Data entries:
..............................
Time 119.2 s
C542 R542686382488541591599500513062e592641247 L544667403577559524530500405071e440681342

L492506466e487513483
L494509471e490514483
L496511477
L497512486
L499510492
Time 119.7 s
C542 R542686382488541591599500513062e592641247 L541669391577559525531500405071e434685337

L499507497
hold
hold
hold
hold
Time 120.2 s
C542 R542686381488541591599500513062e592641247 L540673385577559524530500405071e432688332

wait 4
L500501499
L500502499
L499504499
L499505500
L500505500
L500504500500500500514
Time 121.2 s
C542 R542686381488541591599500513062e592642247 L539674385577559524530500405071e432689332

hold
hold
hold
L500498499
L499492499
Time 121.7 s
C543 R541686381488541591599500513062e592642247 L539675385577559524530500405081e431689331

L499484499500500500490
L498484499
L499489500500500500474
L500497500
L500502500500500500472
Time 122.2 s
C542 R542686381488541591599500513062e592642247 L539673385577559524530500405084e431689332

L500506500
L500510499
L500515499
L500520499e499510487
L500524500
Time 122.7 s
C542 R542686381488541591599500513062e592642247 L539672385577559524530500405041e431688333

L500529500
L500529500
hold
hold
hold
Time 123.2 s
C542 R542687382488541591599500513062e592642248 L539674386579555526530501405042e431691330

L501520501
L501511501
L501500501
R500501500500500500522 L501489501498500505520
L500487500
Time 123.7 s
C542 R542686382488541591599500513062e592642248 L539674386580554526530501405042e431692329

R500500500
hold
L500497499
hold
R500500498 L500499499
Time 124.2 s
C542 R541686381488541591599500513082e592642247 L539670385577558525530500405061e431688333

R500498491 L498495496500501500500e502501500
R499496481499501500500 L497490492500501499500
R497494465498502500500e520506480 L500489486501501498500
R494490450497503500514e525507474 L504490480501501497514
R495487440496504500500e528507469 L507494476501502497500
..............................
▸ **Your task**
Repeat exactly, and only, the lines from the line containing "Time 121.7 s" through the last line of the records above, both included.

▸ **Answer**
Time 121.7 s
C543 R541686381488541591599500513062e592642247 L539675385577559524530500405081e431689331

L499484499500500500490
L498484499
L499489500500500500474
L500497500
L500502500500500500472
Time 122.2 s
C542 R542686381488541591599500513062e592642247 L539673385577559524530500405084e431689332

L500506500
L500510499
L500515499
L500520499e499510487
L500524500
Time 122.7 s
C542 R542686381488541591599500513062e592642247 L539672385577559524530500405041e431688333

L500529500
L500529500
hold
hold
hold
Time 123.2 s
C542 R542687382488541591599500513062e592642248 L539674386579555526530501405042e431691330

L501520501
L501511501
L501500501
R500501500500500500522 L501489501498500505520
L500487500
Time 123.7 s
C542 R542686382488541591599500513062e592642248 L539674386580554526530501405042e431692329

R500500500
hold
L500497499
hold
R500500498 L500499499
Time 124.2 s
C542 R541686381488541591599500513082e592642247 L539670385577558525530500405061e431688333

R500498491 L498495496500501500500e502501500
R499496481499501500500 L497490492500501499500
R497494465498502500500e520506480 L500489486501501498500
R494490450497503500514e525507474 L504490480501501497514
R495487440496504500500e528507469 L507494476501502497500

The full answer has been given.